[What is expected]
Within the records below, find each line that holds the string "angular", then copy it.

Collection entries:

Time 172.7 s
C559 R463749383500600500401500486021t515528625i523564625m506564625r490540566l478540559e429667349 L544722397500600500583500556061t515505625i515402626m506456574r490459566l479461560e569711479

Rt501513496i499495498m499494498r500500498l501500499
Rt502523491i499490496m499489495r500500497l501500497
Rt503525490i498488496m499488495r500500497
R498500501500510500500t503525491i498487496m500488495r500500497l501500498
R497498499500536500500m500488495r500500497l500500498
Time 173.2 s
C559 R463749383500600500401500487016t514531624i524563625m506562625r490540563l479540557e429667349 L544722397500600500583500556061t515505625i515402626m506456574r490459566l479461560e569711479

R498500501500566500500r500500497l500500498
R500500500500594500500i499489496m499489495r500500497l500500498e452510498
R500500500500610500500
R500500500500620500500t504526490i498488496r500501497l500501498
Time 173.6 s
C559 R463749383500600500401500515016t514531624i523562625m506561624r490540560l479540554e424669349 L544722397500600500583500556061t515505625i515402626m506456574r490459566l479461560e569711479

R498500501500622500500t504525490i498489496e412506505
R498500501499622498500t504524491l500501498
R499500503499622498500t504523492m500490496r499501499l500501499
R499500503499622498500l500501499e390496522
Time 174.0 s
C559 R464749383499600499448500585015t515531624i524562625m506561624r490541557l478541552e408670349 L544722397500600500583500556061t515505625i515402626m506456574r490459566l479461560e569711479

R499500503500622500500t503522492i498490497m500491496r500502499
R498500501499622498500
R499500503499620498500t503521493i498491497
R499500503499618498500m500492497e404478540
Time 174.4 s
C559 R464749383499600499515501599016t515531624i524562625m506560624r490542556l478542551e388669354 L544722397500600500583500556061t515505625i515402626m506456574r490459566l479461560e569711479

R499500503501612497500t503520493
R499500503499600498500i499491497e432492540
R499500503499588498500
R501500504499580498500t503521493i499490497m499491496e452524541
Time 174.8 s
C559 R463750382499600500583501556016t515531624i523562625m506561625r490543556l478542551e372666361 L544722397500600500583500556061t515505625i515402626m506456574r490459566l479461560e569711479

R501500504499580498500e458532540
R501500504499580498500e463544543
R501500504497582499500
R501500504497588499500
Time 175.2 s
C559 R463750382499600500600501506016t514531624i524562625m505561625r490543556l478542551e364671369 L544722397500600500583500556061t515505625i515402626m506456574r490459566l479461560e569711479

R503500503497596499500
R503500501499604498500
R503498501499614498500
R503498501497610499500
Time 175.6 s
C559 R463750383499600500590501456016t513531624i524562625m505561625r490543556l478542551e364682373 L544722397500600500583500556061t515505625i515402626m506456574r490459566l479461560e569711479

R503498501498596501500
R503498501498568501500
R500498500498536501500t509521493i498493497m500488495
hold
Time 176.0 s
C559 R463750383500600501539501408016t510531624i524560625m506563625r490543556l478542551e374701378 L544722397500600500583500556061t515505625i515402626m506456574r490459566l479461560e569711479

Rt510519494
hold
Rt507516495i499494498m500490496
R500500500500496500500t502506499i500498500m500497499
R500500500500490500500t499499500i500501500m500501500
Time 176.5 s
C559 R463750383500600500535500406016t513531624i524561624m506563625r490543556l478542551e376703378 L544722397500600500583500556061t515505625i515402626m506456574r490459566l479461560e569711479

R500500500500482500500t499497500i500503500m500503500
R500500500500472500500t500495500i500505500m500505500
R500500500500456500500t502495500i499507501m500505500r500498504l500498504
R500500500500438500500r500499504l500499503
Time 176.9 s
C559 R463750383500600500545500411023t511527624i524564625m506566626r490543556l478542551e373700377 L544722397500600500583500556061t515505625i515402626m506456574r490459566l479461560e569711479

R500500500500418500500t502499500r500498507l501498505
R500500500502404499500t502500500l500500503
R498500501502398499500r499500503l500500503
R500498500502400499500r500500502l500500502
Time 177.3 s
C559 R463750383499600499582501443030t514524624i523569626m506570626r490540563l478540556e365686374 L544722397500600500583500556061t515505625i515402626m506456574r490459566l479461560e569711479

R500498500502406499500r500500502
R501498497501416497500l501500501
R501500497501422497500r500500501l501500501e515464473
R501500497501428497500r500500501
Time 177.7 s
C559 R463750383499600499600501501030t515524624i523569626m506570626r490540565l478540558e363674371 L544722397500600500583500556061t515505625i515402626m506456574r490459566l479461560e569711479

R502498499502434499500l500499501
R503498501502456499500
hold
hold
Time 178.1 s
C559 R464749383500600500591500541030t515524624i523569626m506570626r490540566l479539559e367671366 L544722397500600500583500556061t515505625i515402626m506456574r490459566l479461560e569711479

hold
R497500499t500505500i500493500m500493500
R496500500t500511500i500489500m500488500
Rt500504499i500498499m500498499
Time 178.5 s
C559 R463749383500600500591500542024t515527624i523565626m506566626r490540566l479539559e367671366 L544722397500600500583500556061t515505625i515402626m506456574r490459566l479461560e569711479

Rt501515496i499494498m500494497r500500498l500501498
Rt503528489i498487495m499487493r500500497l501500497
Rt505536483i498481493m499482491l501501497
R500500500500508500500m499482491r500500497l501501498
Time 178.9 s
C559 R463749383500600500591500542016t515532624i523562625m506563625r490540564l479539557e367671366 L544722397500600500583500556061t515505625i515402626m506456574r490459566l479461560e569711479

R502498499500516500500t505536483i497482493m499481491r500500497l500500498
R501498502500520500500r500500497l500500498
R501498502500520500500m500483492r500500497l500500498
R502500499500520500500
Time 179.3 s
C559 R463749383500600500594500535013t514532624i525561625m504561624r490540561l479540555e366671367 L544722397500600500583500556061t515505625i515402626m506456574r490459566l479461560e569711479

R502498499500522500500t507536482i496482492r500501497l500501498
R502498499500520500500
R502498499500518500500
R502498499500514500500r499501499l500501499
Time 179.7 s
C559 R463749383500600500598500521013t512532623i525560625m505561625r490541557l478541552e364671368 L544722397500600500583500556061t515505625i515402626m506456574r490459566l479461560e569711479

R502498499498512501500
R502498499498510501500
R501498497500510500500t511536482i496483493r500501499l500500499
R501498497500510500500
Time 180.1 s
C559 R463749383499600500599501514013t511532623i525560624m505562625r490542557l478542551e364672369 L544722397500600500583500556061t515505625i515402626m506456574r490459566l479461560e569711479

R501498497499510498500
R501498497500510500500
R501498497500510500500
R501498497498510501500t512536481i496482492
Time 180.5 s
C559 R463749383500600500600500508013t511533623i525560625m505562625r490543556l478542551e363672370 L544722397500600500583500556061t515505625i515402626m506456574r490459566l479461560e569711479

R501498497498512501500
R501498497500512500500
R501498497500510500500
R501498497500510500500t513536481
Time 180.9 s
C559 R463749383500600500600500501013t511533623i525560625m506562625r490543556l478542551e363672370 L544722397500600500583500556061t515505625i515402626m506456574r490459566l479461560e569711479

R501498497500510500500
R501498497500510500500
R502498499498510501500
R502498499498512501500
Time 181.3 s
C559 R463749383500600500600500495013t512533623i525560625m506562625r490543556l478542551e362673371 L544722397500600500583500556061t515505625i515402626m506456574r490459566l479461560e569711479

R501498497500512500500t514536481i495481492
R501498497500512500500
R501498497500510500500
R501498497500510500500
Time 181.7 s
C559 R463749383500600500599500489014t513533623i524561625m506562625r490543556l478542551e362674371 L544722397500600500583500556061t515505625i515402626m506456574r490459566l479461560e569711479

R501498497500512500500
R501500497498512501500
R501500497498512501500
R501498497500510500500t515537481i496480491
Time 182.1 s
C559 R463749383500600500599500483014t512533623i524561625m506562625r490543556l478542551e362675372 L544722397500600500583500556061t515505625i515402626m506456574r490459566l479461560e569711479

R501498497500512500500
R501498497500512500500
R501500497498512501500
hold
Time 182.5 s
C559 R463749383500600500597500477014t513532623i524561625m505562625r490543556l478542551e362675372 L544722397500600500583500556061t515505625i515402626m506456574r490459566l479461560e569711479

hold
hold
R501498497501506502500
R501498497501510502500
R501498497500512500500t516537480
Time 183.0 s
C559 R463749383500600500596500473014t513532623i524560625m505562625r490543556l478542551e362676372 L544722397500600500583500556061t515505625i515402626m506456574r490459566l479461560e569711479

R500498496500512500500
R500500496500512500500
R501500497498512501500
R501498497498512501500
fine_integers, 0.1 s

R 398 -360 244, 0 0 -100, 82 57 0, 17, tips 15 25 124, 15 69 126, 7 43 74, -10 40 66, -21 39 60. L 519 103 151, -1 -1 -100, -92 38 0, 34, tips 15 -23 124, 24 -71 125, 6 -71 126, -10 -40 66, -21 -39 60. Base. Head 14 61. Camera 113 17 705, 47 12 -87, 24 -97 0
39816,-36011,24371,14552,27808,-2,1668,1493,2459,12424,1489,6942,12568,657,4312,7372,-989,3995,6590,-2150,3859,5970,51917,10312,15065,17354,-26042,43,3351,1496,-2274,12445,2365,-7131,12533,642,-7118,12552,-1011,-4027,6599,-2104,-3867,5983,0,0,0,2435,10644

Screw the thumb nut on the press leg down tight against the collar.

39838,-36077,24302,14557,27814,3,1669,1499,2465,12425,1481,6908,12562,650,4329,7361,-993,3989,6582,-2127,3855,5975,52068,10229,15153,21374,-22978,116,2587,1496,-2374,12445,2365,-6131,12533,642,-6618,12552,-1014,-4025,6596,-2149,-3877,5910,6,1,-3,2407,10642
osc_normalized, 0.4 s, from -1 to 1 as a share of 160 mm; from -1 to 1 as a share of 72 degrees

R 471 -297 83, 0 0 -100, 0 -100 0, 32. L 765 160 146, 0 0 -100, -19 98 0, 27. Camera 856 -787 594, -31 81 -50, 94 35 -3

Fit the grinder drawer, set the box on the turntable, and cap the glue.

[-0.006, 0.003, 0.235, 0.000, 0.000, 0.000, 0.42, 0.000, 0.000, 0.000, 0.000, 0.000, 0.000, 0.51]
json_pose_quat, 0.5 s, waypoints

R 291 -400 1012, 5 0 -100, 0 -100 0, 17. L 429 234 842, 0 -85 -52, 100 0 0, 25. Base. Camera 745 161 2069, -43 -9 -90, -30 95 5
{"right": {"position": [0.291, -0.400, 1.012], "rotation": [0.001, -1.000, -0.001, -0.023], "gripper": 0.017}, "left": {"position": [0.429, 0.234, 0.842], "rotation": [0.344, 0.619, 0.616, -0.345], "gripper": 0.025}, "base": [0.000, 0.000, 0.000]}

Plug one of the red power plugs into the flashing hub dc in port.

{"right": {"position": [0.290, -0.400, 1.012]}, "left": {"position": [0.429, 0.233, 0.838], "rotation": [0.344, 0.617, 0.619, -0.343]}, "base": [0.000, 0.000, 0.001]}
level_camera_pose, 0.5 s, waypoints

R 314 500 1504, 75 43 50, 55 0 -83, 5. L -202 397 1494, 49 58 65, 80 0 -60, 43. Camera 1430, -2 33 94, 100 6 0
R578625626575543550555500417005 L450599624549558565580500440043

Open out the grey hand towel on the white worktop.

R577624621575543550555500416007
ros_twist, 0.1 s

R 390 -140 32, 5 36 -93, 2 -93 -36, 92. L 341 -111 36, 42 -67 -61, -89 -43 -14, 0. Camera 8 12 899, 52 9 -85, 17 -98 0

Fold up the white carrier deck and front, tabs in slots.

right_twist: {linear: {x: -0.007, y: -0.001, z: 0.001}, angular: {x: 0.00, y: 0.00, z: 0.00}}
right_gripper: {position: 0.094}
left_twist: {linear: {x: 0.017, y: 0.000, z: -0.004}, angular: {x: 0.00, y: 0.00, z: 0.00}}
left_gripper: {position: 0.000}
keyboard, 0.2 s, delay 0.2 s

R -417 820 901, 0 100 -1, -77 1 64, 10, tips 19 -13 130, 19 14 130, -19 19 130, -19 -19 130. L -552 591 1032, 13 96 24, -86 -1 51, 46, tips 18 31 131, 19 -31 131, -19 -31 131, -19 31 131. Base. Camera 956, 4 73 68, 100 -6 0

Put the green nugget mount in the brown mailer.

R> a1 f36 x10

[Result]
right_twist: {linear: {x: -0.007, y: -0.001, z: 0.001}, angular: {x: 0.00, y: 0.00, z: 0.00}}
left_twist: {linear: {x: 0.017, y: 0.000, z: -0.004}, angular: {x: 0.00, y: 0.00, z: 0.00}}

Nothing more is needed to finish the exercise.